Wow. After a charmed 21-year stratospheric run, gravity has finally caught up with Apple’s share price.

It has grown steadily since Steve Jobs took over in 1997, and became not only the most valuable listed company in the world, but the first to hit the unprecedented US$1-trillion mark last August.

Until last week. In a 1,400-word letter to investors, CEO Tim Cook that Apple was expecting a US$9bn revenue shortfall for its fiscal 2019 first quarter, which ended on December 29. Even though its expecting about $84bn in revenue, with gross margin of around 38%, it’s less than the previously announced $89bn to $93bn.

The market wiped 7.5% or $55bn off Apple’s share price on the day alone and columns like this have been flooding the internet.

“While we anticipated some challenges in key emerging markets, we did not foresee the magnitude of the economic deceleration, particularly in Greater China” Cook wrote.

Even though this is Apple’s first profit warning since 2002 and the first since it began making iPhones in 2007, it is what the market has been fearing and led to a selloff in emerging market currencies and affected global tech stocks.

Apple is still massively profitable and has a cash stockpile of $237bn but there is no pleasing Wall Street.

Cook’s blamed the slowdown in China’s economy – “the government-reported GDP growth during the September quarter was the second lowest in the last 25 years” – and the “further impacted by rising trade tensions with the United States”.

He also said “market data has shown that the contraction in Greater China’s smartphone market has been particularly sharp”.

The iPhone accounts for two-thirds of Apple’s revenue but even having sold over a billion iPhones, investors are worried that the company is too reliant on it.
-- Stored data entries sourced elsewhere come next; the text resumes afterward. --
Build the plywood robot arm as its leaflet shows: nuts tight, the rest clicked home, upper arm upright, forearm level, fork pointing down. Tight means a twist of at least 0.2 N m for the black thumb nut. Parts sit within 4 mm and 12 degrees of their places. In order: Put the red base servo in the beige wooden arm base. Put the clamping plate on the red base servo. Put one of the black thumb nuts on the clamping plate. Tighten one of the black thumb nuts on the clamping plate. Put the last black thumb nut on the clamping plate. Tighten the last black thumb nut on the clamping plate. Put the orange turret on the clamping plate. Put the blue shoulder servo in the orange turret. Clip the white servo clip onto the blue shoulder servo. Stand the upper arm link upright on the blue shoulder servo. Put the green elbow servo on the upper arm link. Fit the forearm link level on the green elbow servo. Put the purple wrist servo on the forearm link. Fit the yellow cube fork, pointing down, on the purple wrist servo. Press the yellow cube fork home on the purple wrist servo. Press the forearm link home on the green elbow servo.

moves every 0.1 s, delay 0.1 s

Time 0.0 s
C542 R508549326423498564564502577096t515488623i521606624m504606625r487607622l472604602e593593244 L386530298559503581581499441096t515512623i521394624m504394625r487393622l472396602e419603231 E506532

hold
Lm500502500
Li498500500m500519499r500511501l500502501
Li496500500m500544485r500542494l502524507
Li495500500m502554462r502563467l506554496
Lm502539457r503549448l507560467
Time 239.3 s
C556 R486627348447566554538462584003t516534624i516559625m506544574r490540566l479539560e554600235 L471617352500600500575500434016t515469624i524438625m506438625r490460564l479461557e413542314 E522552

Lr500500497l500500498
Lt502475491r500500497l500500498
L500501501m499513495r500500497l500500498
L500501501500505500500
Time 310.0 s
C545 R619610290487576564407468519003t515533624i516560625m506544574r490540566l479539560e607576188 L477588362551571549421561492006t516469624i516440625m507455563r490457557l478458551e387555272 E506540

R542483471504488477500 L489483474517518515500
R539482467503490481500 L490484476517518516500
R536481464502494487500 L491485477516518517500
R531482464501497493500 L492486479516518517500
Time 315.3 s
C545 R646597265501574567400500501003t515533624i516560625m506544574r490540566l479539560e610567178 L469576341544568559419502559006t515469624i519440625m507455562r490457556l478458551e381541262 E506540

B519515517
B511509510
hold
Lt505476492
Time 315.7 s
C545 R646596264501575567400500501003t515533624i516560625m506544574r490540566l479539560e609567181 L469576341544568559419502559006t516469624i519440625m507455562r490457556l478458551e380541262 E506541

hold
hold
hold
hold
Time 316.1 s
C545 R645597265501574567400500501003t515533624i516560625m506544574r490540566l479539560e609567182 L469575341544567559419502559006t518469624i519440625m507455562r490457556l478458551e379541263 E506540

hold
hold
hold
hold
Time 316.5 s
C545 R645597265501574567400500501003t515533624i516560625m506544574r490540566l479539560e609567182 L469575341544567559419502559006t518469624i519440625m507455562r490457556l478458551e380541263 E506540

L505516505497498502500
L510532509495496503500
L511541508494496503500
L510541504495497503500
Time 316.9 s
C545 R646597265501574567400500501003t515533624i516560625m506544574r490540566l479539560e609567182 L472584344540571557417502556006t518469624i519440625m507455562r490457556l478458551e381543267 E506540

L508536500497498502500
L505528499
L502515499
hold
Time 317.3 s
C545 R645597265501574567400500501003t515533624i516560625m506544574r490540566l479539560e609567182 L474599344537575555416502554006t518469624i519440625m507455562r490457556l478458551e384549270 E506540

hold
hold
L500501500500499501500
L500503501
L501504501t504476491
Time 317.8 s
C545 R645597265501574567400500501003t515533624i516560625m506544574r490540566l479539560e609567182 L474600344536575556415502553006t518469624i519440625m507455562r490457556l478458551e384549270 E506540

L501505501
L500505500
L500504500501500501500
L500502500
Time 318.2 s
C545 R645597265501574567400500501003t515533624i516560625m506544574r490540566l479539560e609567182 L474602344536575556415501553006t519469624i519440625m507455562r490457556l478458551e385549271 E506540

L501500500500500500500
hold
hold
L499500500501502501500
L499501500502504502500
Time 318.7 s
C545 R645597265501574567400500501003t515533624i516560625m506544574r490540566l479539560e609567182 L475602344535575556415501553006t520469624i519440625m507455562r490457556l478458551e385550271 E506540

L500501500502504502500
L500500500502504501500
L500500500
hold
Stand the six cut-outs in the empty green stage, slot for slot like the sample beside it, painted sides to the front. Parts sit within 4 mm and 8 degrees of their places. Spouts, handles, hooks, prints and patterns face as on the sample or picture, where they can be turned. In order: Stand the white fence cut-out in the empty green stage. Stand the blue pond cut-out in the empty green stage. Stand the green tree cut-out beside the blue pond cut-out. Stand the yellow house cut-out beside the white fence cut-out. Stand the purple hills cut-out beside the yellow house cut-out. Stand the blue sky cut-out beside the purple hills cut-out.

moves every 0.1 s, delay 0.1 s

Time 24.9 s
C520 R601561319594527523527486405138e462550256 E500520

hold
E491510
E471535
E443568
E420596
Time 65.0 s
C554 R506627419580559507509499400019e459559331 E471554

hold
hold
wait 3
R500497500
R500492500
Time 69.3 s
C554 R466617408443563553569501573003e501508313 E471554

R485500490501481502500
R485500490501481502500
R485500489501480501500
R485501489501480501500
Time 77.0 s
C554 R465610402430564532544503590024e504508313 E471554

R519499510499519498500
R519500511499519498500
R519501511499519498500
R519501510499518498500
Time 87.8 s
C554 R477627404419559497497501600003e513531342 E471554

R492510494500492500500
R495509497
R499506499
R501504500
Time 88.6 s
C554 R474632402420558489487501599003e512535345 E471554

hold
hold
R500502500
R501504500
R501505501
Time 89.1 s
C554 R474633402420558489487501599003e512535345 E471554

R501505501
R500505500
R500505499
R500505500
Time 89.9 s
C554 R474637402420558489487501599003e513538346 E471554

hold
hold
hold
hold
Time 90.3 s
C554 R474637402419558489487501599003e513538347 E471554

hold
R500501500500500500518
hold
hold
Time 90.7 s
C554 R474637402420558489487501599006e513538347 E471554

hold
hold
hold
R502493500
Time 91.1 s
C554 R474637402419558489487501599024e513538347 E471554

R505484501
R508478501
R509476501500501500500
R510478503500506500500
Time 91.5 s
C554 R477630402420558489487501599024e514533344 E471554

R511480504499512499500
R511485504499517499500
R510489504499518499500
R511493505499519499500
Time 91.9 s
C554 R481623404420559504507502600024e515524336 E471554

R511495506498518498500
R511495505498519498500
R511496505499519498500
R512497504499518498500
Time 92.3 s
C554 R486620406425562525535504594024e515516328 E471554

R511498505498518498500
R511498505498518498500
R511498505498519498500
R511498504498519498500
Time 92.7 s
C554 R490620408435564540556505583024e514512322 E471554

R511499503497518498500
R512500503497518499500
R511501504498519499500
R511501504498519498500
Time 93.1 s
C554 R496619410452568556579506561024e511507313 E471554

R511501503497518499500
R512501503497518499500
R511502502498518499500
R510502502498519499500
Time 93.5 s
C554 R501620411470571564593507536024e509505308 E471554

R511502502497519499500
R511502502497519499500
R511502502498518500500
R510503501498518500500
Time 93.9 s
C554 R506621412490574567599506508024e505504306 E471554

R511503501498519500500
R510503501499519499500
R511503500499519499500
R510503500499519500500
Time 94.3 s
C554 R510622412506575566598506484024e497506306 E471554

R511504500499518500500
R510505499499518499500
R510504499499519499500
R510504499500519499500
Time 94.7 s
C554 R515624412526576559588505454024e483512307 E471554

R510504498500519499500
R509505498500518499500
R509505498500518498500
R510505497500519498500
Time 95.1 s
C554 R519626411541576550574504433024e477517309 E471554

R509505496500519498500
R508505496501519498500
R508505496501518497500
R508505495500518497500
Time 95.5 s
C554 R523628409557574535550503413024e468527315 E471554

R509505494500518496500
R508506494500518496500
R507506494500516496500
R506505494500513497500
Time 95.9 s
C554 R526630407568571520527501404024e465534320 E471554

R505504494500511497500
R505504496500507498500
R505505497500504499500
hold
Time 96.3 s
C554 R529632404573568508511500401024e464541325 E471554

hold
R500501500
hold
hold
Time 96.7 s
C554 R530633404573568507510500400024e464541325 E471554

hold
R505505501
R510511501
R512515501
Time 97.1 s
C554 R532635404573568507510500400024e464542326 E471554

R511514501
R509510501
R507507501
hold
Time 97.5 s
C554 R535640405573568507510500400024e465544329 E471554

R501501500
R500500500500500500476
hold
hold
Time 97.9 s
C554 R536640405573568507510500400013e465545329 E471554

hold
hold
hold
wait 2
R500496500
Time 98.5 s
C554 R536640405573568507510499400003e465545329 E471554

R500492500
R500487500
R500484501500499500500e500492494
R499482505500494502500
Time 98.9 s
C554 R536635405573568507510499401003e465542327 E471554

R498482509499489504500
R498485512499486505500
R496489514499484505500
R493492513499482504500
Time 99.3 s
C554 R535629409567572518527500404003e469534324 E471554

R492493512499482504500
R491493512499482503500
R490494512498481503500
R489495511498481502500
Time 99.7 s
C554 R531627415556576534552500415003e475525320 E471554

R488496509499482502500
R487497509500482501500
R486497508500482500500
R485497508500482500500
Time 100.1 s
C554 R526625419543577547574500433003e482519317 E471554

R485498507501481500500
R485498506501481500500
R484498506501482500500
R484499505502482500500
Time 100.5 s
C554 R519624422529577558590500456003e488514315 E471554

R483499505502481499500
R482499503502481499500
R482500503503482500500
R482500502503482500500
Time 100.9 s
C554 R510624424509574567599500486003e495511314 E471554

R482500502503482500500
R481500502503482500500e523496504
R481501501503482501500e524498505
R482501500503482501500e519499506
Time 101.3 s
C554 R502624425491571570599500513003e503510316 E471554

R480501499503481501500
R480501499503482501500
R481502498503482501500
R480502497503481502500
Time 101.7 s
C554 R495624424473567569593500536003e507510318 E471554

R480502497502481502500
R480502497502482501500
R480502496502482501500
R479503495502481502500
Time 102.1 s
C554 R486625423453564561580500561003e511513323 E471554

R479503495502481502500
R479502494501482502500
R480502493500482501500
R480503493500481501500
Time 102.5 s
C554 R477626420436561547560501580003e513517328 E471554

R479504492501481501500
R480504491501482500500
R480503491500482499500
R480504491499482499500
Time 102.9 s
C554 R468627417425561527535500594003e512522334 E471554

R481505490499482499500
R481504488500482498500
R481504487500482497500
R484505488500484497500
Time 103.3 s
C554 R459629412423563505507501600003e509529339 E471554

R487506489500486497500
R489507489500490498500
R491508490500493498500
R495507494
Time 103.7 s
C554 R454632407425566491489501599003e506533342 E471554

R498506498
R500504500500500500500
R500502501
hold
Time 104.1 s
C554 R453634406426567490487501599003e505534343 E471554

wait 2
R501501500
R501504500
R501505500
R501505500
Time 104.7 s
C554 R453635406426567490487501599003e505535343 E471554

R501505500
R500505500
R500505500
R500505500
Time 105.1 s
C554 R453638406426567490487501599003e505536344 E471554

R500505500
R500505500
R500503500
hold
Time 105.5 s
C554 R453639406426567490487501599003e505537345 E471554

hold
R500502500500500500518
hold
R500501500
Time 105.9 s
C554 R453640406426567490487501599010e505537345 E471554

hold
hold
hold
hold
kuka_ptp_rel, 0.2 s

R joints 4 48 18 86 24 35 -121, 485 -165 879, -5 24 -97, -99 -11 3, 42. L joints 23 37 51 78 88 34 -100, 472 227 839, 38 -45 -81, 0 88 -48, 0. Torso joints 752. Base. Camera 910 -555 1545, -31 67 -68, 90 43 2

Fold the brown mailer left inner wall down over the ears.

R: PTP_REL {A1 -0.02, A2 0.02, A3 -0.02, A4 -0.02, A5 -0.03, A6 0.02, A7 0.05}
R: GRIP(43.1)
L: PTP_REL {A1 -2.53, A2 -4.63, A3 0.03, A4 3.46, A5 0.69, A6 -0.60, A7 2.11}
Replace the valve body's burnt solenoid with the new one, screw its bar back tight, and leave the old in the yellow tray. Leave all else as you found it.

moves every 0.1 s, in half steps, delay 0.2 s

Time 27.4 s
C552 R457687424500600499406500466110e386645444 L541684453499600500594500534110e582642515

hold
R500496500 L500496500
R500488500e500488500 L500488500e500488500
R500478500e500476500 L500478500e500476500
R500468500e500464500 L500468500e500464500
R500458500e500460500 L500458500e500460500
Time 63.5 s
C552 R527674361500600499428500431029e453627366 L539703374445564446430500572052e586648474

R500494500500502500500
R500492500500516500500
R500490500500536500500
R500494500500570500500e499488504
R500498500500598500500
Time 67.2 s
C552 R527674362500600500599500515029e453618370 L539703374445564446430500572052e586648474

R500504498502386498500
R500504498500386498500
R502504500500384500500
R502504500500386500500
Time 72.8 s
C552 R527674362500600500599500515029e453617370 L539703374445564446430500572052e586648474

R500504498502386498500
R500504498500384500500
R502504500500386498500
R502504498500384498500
Apple’s  key developed countries have saturated smartphone markets, even if “iPhone activations in the US and Canada set new Christmas Day records”.

Apple clearly has a China problem. Cook said lower than anticipated iPhone revenue, primarily in Greater China, “accounts for all of our revenue shortfall to our guidance and for much more than our entire year-over-year revenue decline”.

Apple has not only an iPhone problem but its competitors are getting better and better. And are also cheaper. The new range of iPhone XS, larger XS Max and cheaper XR are very expensive, while similar models in China are as much as half the price in yuan.

Last year Huawei overtook Apple to be the global and South Africa number two manufacturer. It had 25% of smartphone shipments in the third quarter of 2018 in China, according to research firm Canalys. Meanwhile, home-grown brands like Vivo, Oppo and Xiaomi are going strong, with Apple only fifth.

There’s more bad news. Even though “services generated over $10.8bn in revenue during the quarter,” Netflix said it will no longer take payments through iTunes, which Apple charges a 30% fee. That’s an estimated $256m, which Netflix paid over last year according to TechCrunch, that Apple might lose out on.

But as Cook told investors: “we are confident and excited about our pipeline of future products and services. Apple innovates like no other company on earth, and we are not taking our foot off the gas”.

It already looks like 2019 is going to be a wild ride.